Keep following me! Through his life, death, and resurrection, Jesus has overcome death. Through our baptisms we have been joined with him and we have the promise that nothing will separate us from God’s love. We are resurrection people, even in the midst of what looks like devastation. Don’t be led astray and give up the hope that is in you. Yes, you may be a victim of oppression; you may be a patient in a rehab center; you may be a member of the losing political party; you may be the victim of a heinous crime perpetrated by people who would label you apostate or subhuman. None of these are your true identity. You are a child of God and you are Christ’s own forever. Remember who you are.

But that’s not all, Jesus goes on. Yes, he says. There will be hard times. Wars and earthquakes, all manner of bad news. What appears to be devastating is not the end, but “birth pangs.”

Birth pangs. Something is coming. God is laboring. There is a next. What it is, we cannot see yet. But there is a next.

Yesterday at our diocesan convention, the Dean of the Cathedral quoted the great writer Frederick Buechner, one of whose characters says in a story, You ever seen anything getting born looked easy, let alone anything getting born again?”

The work of God never looks easy. If God is in it, it is likely to be coming slowly, imperceptibly at first.

And we are so often so caught up in our fears or chasing after a false prophet promising a quicker, easier fix that we have given up on what God is birthing long before it’s tiny head has appeared.

Remember who you are. Hold on, persist in faithfulness. Something more, something new will come, in God’s ineffable but promised time.
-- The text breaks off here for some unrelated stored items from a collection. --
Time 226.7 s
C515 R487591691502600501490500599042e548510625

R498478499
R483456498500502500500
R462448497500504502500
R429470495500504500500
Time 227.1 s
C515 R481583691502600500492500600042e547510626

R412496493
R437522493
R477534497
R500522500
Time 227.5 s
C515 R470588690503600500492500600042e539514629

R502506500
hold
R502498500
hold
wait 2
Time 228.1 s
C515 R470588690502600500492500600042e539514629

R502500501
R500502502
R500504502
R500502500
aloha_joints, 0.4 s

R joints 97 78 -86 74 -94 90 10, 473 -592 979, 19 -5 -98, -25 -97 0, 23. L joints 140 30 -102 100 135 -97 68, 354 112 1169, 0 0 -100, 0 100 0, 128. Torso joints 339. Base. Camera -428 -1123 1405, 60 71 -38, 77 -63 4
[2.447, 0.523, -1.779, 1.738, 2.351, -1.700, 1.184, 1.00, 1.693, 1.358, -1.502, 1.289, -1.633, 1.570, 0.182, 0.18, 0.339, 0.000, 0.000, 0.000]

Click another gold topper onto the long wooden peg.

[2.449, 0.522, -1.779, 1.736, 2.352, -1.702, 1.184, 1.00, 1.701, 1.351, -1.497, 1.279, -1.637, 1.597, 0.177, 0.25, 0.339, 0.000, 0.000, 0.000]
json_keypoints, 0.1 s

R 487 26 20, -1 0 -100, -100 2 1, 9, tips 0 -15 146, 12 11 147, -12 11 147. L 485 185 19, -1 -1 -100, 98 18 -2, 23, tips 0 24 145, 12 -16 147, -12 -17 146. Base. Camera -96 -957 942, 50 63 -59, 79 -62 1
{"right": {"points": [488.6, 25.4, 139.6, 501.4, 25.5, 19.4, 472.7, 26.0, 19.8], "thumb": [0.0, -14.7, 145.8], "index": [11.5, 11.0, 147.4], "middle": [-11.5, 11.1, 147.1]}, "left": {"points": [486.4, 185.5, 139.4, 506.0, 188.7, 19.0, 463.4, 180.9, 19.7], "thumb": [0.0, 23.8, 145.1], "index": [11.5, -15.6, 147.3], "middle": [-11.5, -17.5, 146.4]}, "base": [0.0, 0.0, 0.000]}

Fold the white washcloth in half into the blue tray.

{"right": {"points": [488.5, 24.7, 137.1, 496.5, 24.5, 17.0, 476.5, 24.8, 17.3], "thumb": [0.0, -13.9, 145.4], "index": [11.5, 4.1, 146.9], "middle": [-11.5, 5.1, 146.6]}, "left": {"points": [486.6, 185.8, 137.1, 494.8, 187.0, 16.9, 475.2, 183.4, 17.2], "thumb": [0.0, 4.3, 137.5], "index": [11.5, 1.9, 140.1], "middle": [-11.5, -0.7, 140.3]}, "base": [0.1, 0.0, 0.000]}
I am so thankful to have this place to come to each week to be reminded of these things. I am so thankful to have you to pray for my Dad and remind me to keep the faith. I am so thankful that in this world, where the headlines are so often wars and rumors of wars, I can raise my children in a parish where they are surrounded by people who remind them who they are. I am so thankful to be surrounded by living icons of persisting in making a better world. I pledge to this church because God the giver has given me all of this through this community. I am raising my pledge this year because I need to be even less afraid of this world, and I have found that the more I trust God and invest here, the deeper Christ’s peace is settled into by heart and my bones.

Each week, our worship here is like sitting on the hillside looking at the Temple (or whatever else seems threatened) and allowing ourselves to hear Jesus describe it. It’s like getting a phone call from our old friend. We remember who we are and are coached in ways of watching for what is coming — the birth pangs of the next.